3. Use a purpose-built, in-database, serverless platform
It is easy to imagine how latency-sensitive applications can benefit from running the AI inference engine in an in-memory database with multiple data models for solving these performance challenges. But one thing is still missing in this puzzle: Even if everything sits together in the same cluster with fast access to shared memory, who will be responsible for collecting the reference data from multiple data sources, processing it, and serving it to the AI inference engine, while minimizing end-to-end latency?
Serverless platforms, like AWS Lambda, are often used for manipulating data from multiple data sources. The problem with a generic serverless platform for AI inferencing is that users have no control where the code is actually executing. This leads to a key design flaw: Your AI inference engine is deployed as close as possible to where your data lives, in your database, but the serverless platform that prepares the data for AI inferencing runs outside your database.
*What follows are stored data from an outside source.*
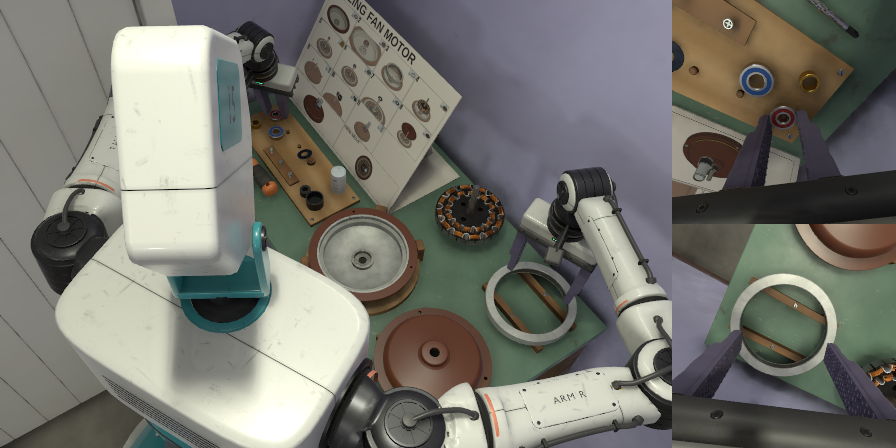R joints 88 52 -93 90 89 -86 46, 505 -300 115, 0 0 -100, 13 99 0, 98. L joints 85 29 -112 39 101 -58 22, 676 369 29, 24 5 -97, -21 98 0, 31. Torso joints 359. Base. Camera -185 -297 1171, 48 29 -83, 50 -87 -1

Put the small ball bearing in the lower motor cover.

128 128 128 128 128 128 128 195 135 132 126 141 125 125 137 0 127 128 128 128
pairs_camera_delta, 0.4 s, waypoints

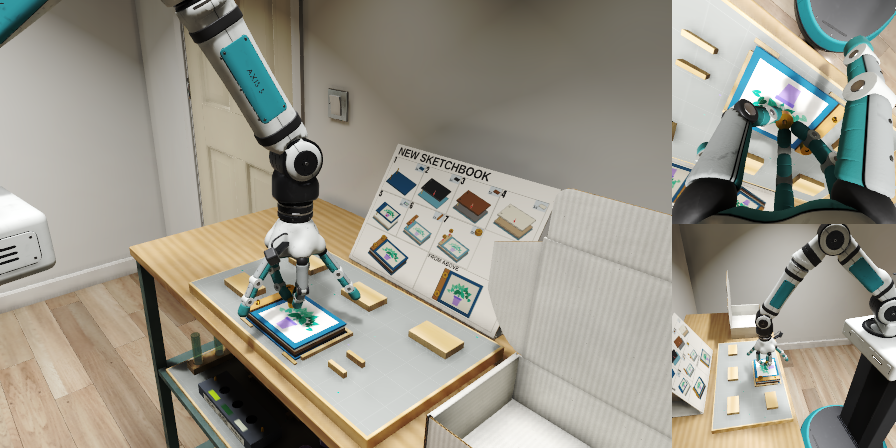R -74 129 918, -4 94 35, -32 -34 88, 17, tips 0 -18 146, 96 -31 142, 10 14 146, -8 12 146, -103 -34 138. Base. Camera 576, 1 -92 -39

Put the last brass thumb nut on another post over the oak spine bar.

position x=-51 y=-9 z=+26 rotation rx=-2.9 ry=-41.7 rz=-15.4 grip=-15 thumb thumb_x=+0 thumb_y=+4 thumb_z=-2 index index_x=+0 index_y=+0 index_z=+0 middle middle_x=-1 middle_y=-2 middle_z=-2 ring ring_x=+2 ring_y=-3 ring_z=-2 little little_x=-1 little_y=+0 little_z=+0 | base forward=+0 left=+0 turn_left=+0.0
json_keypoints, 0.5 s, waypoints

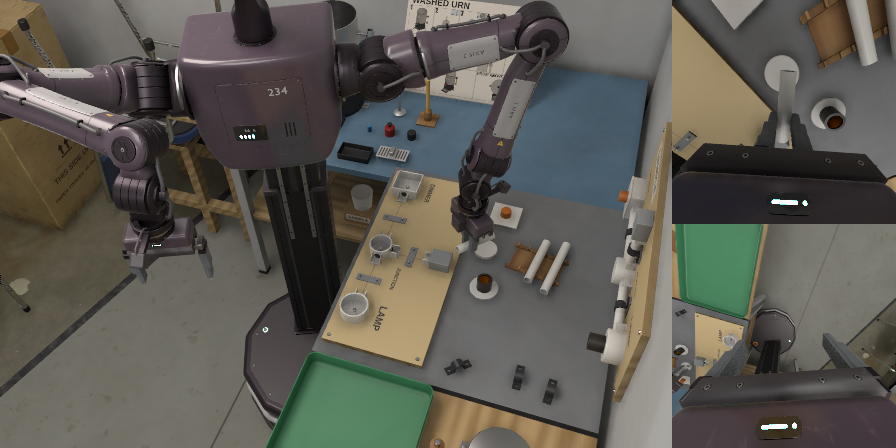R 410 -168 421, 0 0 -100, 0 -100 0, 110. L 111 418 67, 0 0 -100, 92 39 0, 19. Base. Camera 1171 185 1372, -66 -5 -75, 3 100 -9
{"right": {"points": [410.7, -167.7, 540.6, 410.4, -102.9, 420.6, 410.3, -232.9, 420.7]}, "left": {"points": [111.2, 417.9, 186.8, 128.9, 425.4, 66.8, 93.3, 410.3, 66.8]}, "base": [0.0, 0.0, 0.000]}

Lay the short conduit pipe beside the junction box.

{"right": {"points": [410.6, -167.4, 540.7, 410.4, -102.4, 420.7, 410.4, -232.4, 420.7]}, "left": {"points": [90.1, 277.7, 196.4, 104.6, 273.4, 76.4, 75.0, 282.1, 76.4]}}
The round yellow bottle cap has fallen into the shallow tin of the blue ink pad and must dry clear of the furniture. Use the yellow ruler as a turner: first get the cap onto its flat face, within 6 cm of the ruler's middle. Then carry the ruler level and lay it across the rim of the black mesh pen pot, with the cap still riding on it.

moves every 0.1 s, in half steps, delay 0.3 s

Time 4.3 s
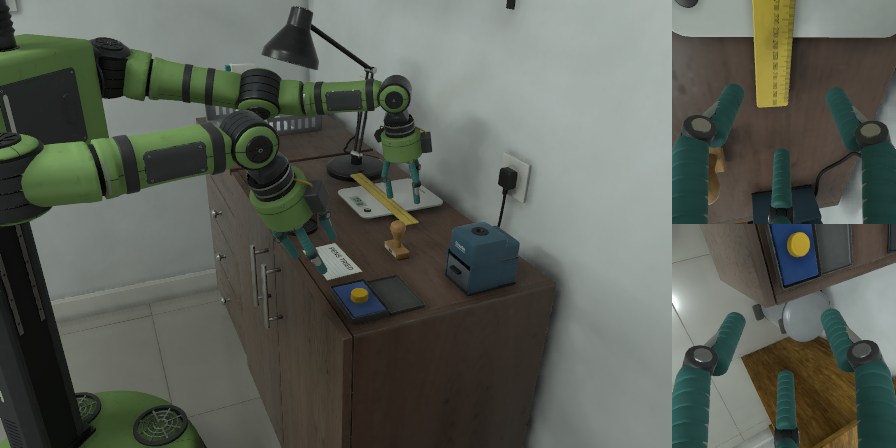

This breaks the concept of serving AI closer to your data, and leads to the same latency problems discussed earlier when the AI inference engine was deployed outside your database.
There’s only one way to solve this problem: a purpose-built serverless platorm that is part of your database architecture and runs on the same shared cluster memory where your data and your AI inference engine live.
Going back to the transactions scoring example, this is how fast (and simple) the solution can look if we apply these principles:
AI in production
Taking AI to production creates new challenges that did not exist during the training phase. Solving these problems requires many architectural decisions, especially when a latency-sensitive application needs to integrate AI capabilities in every transaction flow. In conversations with Redis Labs customers who are already running AI in production, we found that in many cases a significant part of the transaction time is spent on bringing and preparing the reference data to the AI inference engine rather than on the AI processing itself.
We therefore propose a new AI inference engine architecture that aims to solve this problem by running the system in an in-memory database with built-in support for multiple data models, and uses a purpose-built, low-latency, in-database serverless platform to query, prepare, and then bring the data to AI inference engine. Once these ingredients are in place, a latency-sensitive application can benefit from running the AI on a dedicated inference chipset, as the AI processing takes up a more significant portion of the entire transaction time.
Finally, adding AI to your production deployment stack should be done with extreme care. We believe that businesses that rely on latency-sensitive applications should follow these suggestions to prevent the user experience being degraded by slowness in the AI inference engine. In the early days of AI, the slow performance of general-purpose CPUs created headwinds for developers and researchers during the training phase. As we look toward deploying more AI applications into production, architecting a robust AI inference engine will ultimately separate the winners from the losers in the pending AI boom.